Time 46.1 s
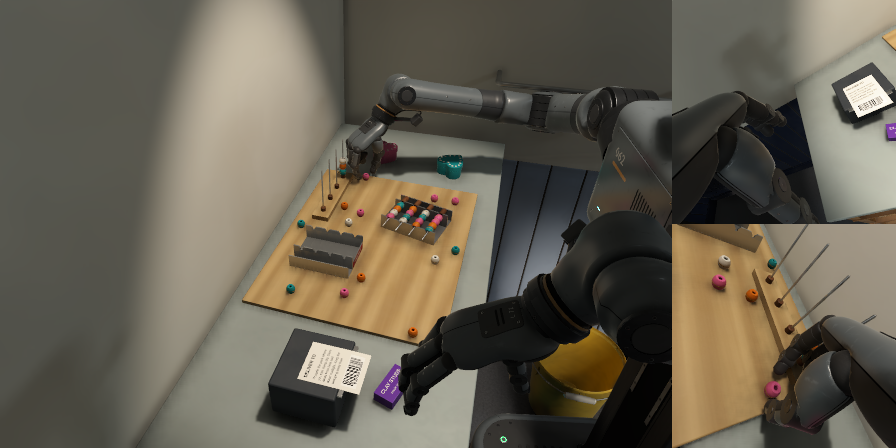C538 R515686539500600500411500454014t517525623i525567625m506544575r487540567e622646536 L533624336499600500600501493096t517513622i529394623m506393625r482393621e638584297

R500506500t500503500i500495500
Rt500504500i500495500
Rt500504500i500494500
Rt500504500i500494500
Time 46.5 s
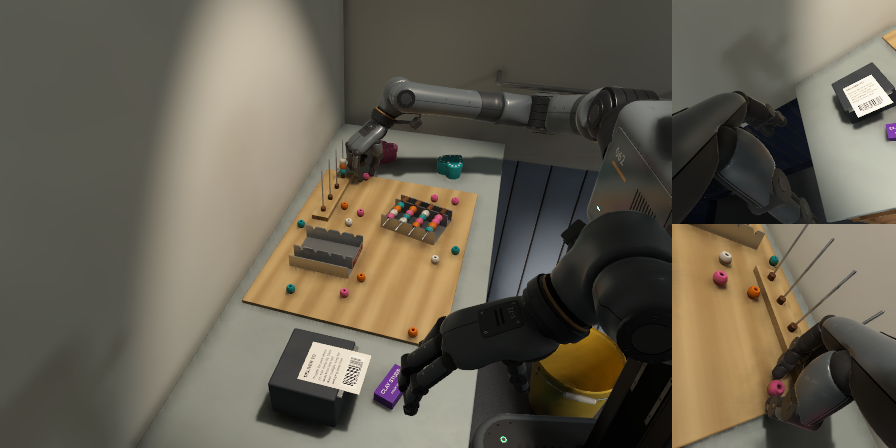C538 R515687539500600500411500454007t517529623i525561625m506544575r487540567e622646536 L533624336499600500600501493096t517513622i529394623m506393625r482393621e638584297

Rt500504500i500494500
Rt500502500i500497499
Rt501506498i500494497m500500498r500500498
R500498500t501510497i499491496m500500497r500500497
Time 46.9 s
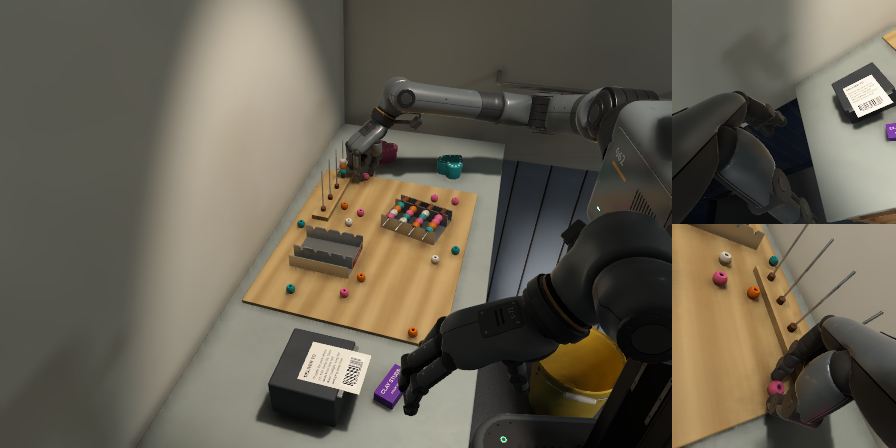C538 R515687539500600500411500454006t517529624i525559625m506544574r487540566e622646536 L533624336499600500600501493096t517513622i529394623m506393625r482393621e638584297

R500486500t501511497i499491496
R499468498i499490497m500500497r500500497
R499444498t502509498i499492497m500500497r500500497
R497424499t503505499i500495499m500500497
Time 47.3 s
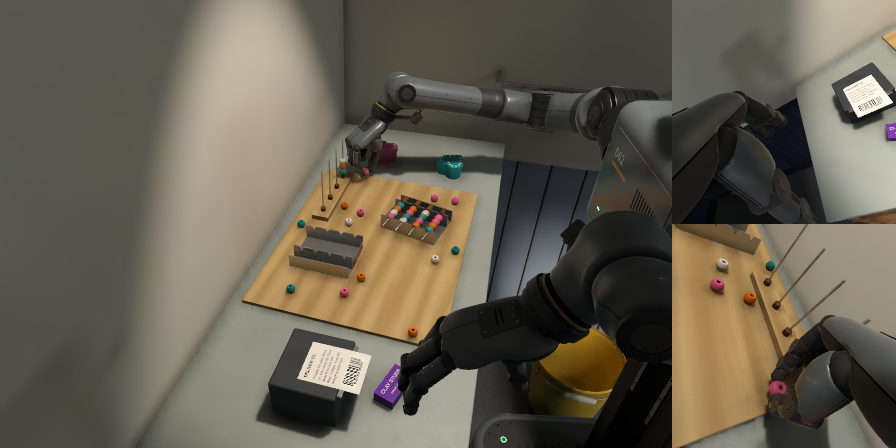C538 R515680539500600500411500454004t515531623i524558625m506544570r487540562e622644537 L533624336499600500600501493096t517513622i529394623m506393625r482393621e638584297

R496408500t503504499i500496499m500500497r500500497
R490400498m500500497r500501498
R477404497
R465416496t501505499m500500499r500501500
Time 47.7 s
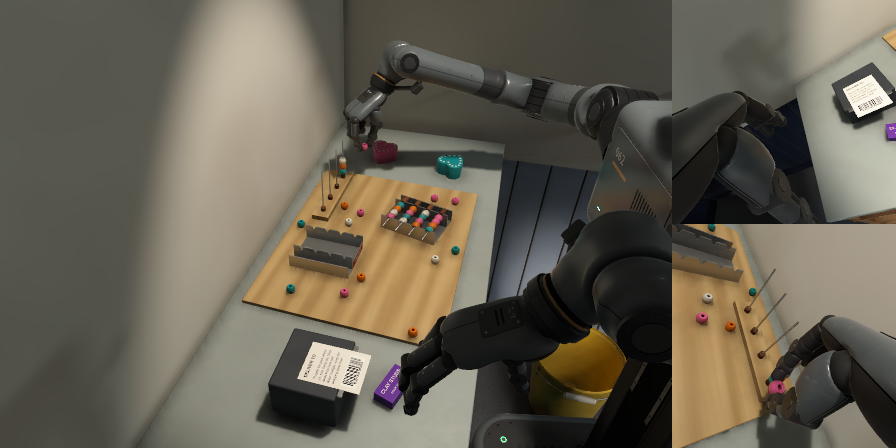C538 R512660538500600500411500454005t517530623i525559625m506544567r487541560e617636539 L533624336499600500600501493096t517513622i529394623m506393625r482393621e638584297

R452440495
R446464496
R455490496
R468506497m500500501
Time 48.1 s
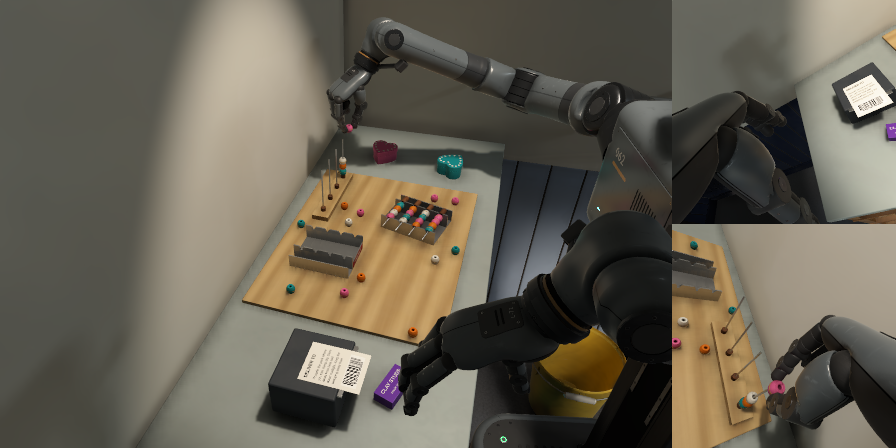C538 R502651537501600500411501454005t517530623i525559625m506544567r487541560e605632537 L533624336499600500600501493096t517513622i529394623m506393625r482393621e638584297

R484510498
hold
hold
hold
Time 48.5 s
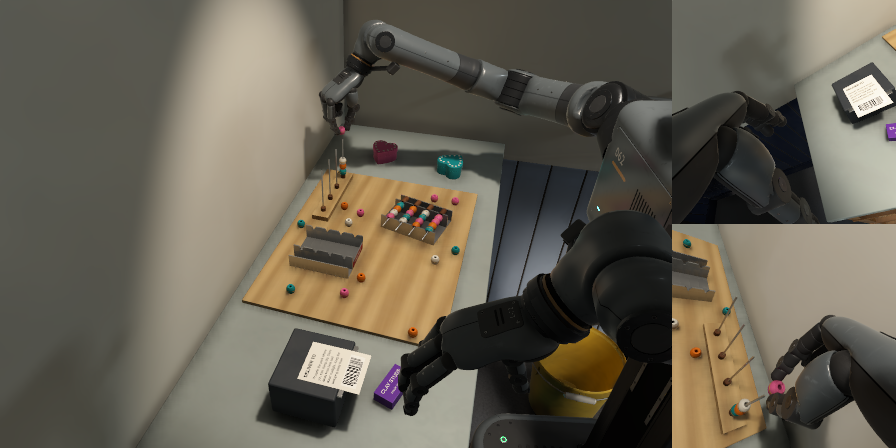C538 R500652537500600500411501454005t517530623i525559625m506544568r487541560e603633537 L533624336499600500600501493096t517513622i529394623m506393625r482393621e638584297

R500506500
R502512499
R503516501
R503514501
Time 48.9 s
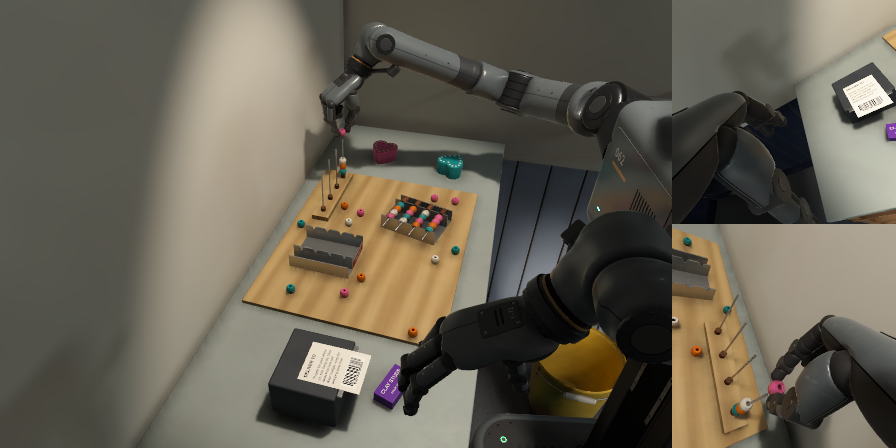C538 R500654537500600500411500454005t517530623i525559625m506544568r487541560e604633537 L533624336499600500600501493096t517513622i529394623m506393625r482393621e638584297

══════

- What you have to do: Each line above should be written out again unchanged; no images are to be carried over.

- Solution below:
Time 46.1 s
C538 R515686539500600500411500454014t517525623i525567625m506544575r487540567e622646536 L533624336499600500600501493096t517513622i529394623m506393625r482393621e638584297

R500506500t500503500i500495500
Rt500504500i500495500
Rt500504500i500494500
Rt500504500i500494500
Time 46.5 s
C538 R515687539500600500411500454007t517529623i525561625m506544575r487540567e622646536 L533624336499600500600501493096t517513622i529394623m506393625r482393621e638584297

Rt500504500i500494500
Rt500502500i500497499
Rt501506498i500494497m500500498r500500498
R500498500t501510497i499491496m500500497r500500497
Time 46.9 s
C538 R515687539500600500411500454006t517529624i525559625m506544574r487540566e622646536 L533624336499600500600501493096t517513622i529394623m506393625r482393621e638584297

R500486500t501511497i499491496
R499468498i499490497m500500497r500500497
R499444498t502509498i499492497m500500497r500500497
R497424499t503505499i500495499m500500497
Time 47.3 s
C538 R515680539500600500411500454004t515531623i524558625m506544570r487540562e622644537 L533624336499600500600501493096t517513622i529394623m506393625r482393621e638584297

R496408500t503504499i500496499m500500497r500500497
R490400498m500500497r500501498
R477404497
R465416496t501505499m500500499r500501500
Time 47.7 s
C538 R512660538500600500411500454005t517530623i525559625m506544567r487541560e617636539 L533624336499600500600501493096t517513622i529394623m506393625r482393621e638584297

R452440495
R446464496
R455490496
R468506497m500500501
Time 48.1 s
C538 R502651537501600500411501454005t517530623i525559625m506544567r487541560e605632537 L533624336499600500600501493096t517513622i529394623m506393625r482393621e638584297

R484510498
hold
hold
hold
Time 48.5 s
C538 R500652537500600500411501454005t517530623i525559625m506544568r487541560e603633537 L533624336499600500600501493096t517513622i529394623m506393625r482393621e638584297

R500506500
R502512499
R503516501
R503514501
Time 48.9 s
C538 R500654537500600500411500454005t517530623i525559625m506544568r487541560e604633537 L533624336499600500600501493096t517513622i529394623m506393625r482393621e638584297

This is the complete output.